Photo by Glenn Carstens-Peters on Unsplash
January 6, 2021

Our Dumb Security Questionnaire

Jacob Kaplan-Moss

Principal Engineer, Hangar


Last year, one of our startups needed to buy a SaaS product (case management and workflow software). There were several promising vendors, all with products that looked impressive. Technically, all had the features and APIs we were looking for. However, we had security concerns. We planned on storing extremely sensitive data in this tool, and wanted to understand their security posture before we selected a vendor.

This a common problem; you’ve probably ran into it yourself.

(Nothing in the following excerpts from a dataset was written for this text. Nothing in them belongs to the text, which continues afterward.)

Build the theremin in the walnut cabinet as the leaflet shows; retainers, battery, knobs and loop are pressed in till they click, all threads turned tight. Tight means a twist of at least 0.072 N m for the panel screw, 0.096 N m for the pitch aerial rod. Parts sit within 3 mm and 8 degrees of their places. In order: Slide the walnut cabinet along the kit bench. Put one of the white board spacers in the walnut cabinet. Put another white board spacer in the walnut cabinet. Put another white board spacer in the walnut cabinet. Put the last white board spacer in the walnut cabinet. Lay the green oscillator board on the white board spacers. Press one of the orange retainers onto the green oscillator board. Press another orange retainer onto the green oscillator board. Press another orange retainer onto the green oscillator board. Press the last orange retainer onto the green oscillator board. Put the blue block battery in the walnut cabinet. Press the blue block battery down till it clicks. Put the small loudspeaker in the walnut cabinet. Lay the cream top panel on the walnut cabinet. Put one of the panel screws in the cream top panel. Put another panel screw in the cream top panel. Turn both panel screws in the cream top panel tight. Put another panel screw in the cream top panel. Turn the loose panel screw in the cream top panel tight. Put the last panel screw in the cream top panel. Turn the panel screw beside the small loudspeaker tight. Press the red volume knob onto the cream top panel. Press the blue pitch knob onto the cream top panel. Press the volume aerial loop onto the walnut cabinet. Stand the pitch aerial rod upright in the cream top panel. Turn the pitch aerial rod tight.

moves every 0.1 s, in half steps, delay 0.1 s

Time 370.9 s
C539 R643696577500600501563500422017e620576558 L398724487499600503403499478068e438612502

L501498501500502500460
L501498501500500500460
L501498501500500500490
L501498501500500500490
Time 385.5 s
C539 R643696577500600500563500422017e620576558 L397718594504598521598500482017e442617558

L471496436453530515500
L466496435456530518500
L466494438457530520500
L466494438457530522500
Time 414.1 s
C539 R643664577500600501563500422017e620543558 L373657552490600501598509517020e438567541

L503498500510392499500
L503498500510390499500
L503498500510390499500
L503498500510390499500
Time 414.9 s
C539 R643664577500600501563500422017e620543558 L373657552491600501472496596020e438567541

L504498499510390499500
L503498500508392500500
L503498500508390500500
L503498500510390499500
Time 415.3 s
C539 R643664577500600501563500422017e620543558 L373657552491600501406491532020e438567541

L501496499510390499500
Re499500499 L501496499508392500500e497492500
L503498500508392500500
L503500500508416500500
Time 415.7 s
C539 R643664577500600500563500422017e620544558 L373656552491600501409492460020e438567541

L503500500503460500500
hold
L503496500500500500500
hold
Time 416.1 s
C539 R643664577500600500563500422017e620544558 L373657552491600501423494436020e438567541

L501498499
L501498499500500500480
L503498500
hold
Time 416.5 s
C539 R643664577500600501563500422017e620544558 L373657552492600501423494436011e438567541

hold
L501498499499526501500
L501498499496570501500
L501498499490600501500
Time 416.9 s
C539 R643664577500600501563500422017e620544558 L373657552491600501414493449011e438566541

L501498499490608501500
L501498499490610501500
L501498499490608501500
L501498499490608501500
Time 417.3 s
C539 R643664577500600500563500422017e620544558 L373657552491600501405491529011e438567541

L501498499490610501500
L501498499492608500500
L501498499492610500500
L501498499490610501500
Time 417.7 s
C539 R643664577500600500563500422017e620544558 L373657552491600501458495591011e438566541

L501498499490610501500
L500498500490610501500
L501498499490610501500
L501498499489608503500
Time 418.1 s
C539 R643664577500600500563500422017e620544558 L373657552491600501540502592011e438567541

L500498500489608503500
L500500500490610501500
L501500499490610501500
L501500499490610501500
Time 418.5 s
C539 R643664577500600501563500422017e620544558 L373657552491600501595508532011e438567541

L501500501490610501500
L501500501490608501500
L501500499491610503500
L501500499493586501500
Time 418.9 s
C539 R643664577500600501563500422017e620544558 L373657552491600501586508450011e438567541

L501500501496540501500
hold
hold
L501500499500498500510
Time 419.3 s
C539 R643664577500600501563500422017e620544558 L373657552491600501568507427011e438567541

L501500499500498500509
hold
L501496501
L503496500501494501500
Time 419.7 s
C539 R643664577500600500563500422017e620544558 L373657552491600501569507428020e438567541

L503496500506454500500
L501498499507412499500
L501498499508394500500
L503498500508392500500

With SaaS software, how do you verify its security? As an industry, our answers are … poor. We have various certifications (PCI, HIPAA/HITECH, FedRAMP, etc), but all too often these are box-ticking exercises with no real security value – just ask SolarWinds.

So, security teams often end up sending potential vendors a bunch of questions – what Latacora calls a Dumb Security Questionnaire. As the title implies, the practice … isn’t great. Most DSQs are full of questions with no security value (which explains why most security teams don’t actually read the responses!). But unfortunately, they’re also kinda the best we can do. Huge companies might be able to afford real human-powered security audits and convince vendors to allow them, but small startups like ours don’t have a better option than relying on DSQs.

As Latacora points out, it turns out there isn’t really a ton that you need to ask. As a startup, we’re not looking for our vendor to be Fort Knox; we just need to know that storing data with them is at least as safe as storing it internally. There are a limited number of likely ways that our vendor might get owned; we just need to ask about those few basic things. Latacora ends their post with this:

Someone — and I am not volunteering — should write the DSQ that just nails these basic things. 10 questions, no diagrams.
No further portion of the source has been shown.